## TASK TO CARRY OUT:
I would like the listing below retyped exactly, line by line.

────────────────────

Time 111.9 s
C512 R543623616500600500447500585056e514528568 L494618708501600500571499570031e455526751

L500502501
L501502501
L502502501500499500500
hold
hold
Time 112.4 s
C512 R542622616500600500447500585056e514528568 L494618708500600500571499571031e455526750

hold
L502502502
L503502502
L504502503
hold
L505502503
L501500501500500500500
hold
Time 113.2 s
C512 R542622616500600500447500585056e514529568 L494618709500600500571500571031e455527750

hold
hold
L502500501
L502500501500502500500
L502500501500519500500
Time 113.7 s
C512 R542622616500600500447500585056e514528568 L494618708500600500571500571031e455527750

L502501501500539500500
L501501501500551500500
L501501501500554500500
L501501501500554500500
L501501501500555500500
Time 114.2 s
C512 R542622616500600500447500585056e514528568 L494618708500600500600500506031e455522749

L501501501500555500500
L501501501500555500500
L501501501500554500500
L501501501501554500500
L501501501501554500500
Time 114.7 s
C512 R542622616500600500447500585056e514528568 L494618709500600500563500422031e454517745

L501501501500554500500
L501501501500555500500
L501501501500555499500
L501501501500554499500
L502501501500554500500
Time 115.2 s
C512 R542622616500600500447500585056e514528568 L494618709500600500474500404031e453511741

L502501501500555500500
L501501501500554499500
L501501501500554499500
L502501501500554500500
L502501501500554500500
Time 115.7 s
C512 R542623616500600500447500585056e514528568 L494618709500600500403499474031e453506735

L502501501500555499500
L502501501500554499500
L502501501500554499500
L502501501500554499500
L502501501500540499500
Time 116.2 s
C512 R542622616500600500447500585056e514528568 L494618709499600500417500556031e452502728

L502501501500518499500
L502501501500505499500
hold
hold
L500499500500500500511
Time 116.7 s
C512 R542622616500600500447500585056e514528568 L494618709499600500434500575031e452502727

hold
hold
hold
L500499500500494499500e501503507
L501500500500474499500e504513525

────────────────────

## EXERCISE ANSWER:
Time 111.9 s
C512 R543623616500600500447500585056e514528568 L494618708501600500571499570031e455526751

L500502501
L501502501
L502502501500499500500
hold
hold
Time 112.4 s
C512 R542622616500600500447500585056e514528568 L494618708500600500571499571031e455526750

hold
L502502502
L503502502
L504502503
hold
L505502503
L501500501500500500500
hold
Time 113.2 s
C512 R542622616500600500447500585056e514529568 L494618709500600500571500571031e455527750

hold
hold
L502500501
L502500501500502500500
L502500501500519500500
Time 113.7 s
C512 R542622616500600500447500585056e514528568 L494618708500600500571500571031e455527750

L502501501500539500500
L501501501500551500500
L501501501500554500500
L501501501500554500500
L501501501500555500500
Time 114.2 s
C512 R542622616500600500447500585056e514528568 L494618708500600500600500506031e455522749

L501501501500555500500
L501501501500555500500
L501501501500554500500
L501501501501554500500
L501501501501554500500
Time 114.7 s
C512 R542622616500600500447500585056e514528568 L494618709500600500563500422031e454517745

L501501501500554500500
L501501501500555500500
L501501501500555499500
L501501501500554499500
L502501501500554500500
Time 115.2 s
C512 R542622616500600500447500585056e514528568 L494618709500600500474500404031e453511741

L502501501500555500500
L501501501500554499500
L501501501500554499500
L502501501500554500500
L502501501500554500500
Time 115.7 s
C512 R542623616500600500447500585056e514528568 L494618709500600500403499474031e453506735

L502501501500555499500
L502501501500554499500
L502501501500554499500
L502501501500554499500
L502501501500540499500
Time 116.2 s
C512 R542622616500600500447500585056e514528568 L494618709499600500417500556031e452502728

L502501501500518499500
L502501501500505499500
hold
hold
L500499500500500500511
Time 116.7 s
C512 R542622616500600500447500585056e514528568 L494618709499600500434500575031e452502727

hold
hold
hold
L500499500500494499500e501503507
L501500500500474499500e504513525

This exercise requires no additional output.